Probabilistic Multi-Robot Gas Source Localization with Uncalibrated Sensors: A Distributed Estimation Approach
Robotics
Summary
The authors address the problem of locating a source using multiple robots that have different, uncalibrated sensors, which usually makes combining data hard. They propose a method where each robot makes its own estimate based on a measurement feature that ignores differences in sensor behavior, and then these estimates are combined to get a reliable group result. To make searching more efficient, the authors also design a strategy that guides the robots to explore useful areas without overlapping too much.
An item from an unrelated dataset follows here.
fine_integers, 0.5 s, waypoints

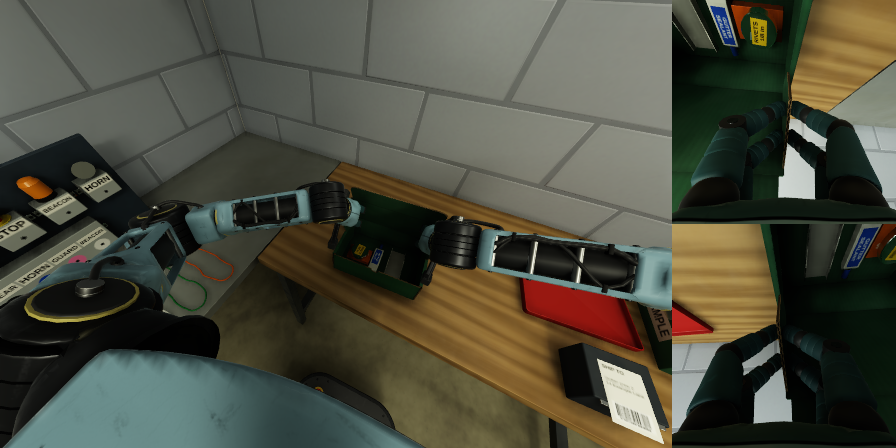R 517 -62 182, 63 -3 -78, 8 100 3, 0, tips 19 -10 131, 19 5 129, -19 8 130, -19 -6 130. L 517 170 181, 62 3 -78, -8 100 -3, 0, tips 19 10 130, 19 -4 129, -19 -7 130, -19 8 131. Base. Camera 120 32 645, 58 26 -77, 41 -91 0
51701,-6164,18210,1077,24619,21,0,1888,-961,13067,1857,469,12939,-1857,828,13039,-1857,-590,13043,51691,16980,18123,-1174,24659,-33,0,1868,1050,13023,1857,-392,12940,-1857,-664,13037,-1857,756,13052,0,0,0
Their simulations show their method works better than traditional ways, even with varied sensor quality. This approach could help other tasks where robots use different types of sensors together.
Authors
Wanting Jin, Marc Zoel Arias Mitjà, Alcherio Martinoli
Abstract
Estimating environmental states with multi-robot systems becomes particularly challenging when robots are equipped with uncalibrated and therefore heterogeneous sensors, whose nonlinear and inconsistent responses prevent reliable information fusion. In this paper, we propose a distributed probabilistic framework for source localization tasks that enables calibration-free estimation in the presence of sensor heterogeneity. The key idea is that each robot independently estimates a local belief using a rank-based feature that captures the relative evolution of observations and is invariant to sensor scaling and nonlinearities. These local beliefs are then fused through a product of experts formulation to obtain a consistent global estimate across the team. To further improve the efficiency of team coordination, we introduce an informative region allocation and path planning strategy that reduces redundant exploration while balancing exploration and exploitation. We validate the proposed framework using high-fidelity simulations with realistic gas sensor models. Results demonstrate that our method significantly outperforms a benchmark method based on standard measurement aggregation, achieving reliable source localization accuracy despite strong sensor heterogeneity. More broadly, this work demonstrates how calibration-free sensing representations can be effectively extended to distributed robotic systems, paving the way for their application to other estimation tasks involving heterogeneous sensors.